In 1882, T. Leber, in his lecture “About the Origin of the Retinal Detachment”, described a disease characterized by a dry inflammation of the cornea or the cornea and conjunctiva, respectively, with filamentous formations from increasingly scaly corneal epithelium formed to filaments due to the lid reflex. He spoke about keratitis filamentosa (filamentous keratitis).
A few years later, at the beginning of 1888, the surgeon Dr. Johann Mikulicz reported to the Society for Scientific Medicine in Koenigsberg the case of a 42-year-old farmer presenting with painless bilateral swelling of the lacrimal and salivary glands. After complete surgical excision of the lacrimal glands, as well as both submaxillary glands, the patient seemed to feel better – he returned to work. In the same year, the patient unexpectedly died of peritonitis. The bilateral swelling of the lacrimal and salivary glands, with simultaneous ceasing of lacrimation and dryness of mouth was called Mikulic’s disease. On March 9 of the same year, in London, Dr. W. B. Hadden discussed before the Clinical Society the case study of a 65-year-old woman who complained of several months of dry mouth. She had a dry mouth, was nearly unable to swallow, her tongue was red, absolutely dry and cracked in all directions like a “crocodile’s skin”. No tears appeared when she tried to cry. Hadden reported that the situation was improved by treatment with pilocarpine (an alkaloid for stimulating the secretion of saliva, sweat and tears).
Moreover, further reports about comparable clinical cases were published by Hutchinson in England and Fischer in Germany in 1888. Eleven years later, one hundred years ago, the man who was later to give the disease his name was born. Henrik Sjögren was born near Stockholm in 1899. He studied at the Karolinska Institute in Stockholm and graduated as a medical doctor in 1927.
In 1930, he examined a female patient suffering from arthritis with extreme dryness of the eyes and the mouth. When he gave his report to the ophthalmological society, Sjögren heard that the syndrome was unknown to his older colleagues.
Becoming curious, he pounced on the literature. He found the reports mentioned above as well as a publication by Stock in Tübingen (1924) about keratoconjunctivitis sicca in patients with extreme dryness of the mouth. He also came upon the publications by Mulock Houwer (1927) about the combination of injuries of the cornea and chronic polyarthritis, who grouped these manifestations into a syndrome. Sjögren was firmly convinced that his “sicca syndrome” was a systemic disease.
In 1933, he published a monograph about 19 patients with dry eyes, thirteen of whom suffered from arthritis. This study was completed with great help from his wife, Maria, who worked as an ophthalmologist in the Seraphim Hospital nearby, and who found the patients for the study.
In order to diagnose the degree of injury of the cornea, Sjögren used rose bengal (tetraiodo-tetrachlor-fluorescein), though in a less concentrated, and therefore more harmless solution than usually applied at that time (one percent). Additionally, he employed keratoscopy and the Schirmer’s test in order to measure lacrimation.
Nowadays all these tests are still employed in order to diagnose Sjögren’s syndrome. For describing the participation of the eyes, he used the term “keratoconjunctivitis sicca” which became established in the medical world.
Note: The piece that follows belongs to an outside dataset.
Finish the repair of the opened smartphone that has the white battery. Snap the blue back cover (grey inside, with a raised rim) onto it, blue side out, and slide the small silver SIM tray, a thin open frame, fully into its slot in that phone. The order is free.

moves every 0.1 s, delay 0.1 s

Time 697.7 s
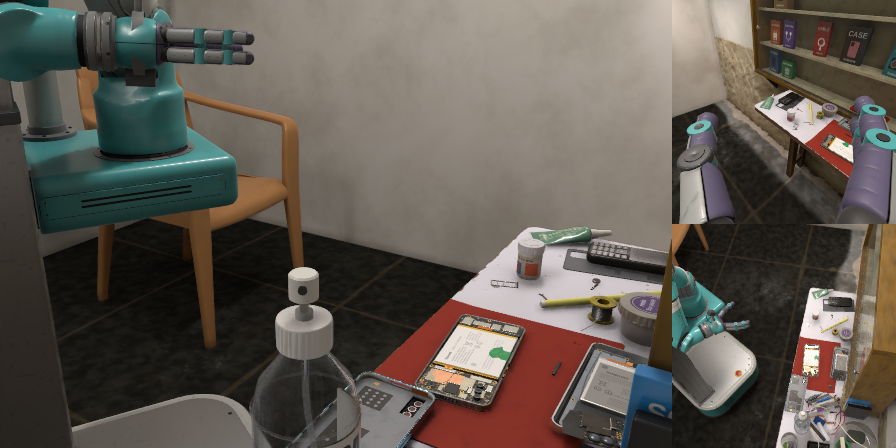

In 1935, Sjögren became superintendent of the first ophthalmology unit at the county hospital in Jönköping where he developed techniques for corneal tranplantation. He hardly ever found time to continue his scientific work on the sicca syndrome. In 1943, the Australian ophthalmologist Bruce Hamilton translated Sjögren’s dissertation “Zur Kenntnis der Keratoconjunctivitis sicca” from German into English, and invited Sjögren to give a lecture in Australia. This gave him an impulse to resume his work. He attended a number of international symposia, and gave lectures about his earlier results. The international medical world became aware of the sicca syndrome, and several study groups began to work on the topic. A group of rheumatologists of the National Institute of Health in Bethesda, headed by Joseph J. Bunim, was especially interested in the systemic character of Sjörgen’s syndrome, and could fundamentally contribute to the understanding of the disease.
From 1957, Sjögren moved to Gothenburg University, received a docent title and, in 1961, became professor. At the age of 77, he was made a honorary member of the Swedish Rheumatological Society and attended the First International Symposium on Sjögren’s Syndrome. In September, 1986, Henrik Sjögren died at the age of 87 after several years disability because of a stroke.
The question remained whether in 1888, Johann Mikulicz had described the same syndrome as Henrik Sjögren did 42 years later. In 1954, Morgan and Castleman carefully compared the first descriptions in their pathologic details, and concluded that Mikulicz’s disease with its chronic enlargement of the lacrimal and salivary glands was a variation of the bigger complex of symptoms which is nowadays called Sjögren’s syndrome.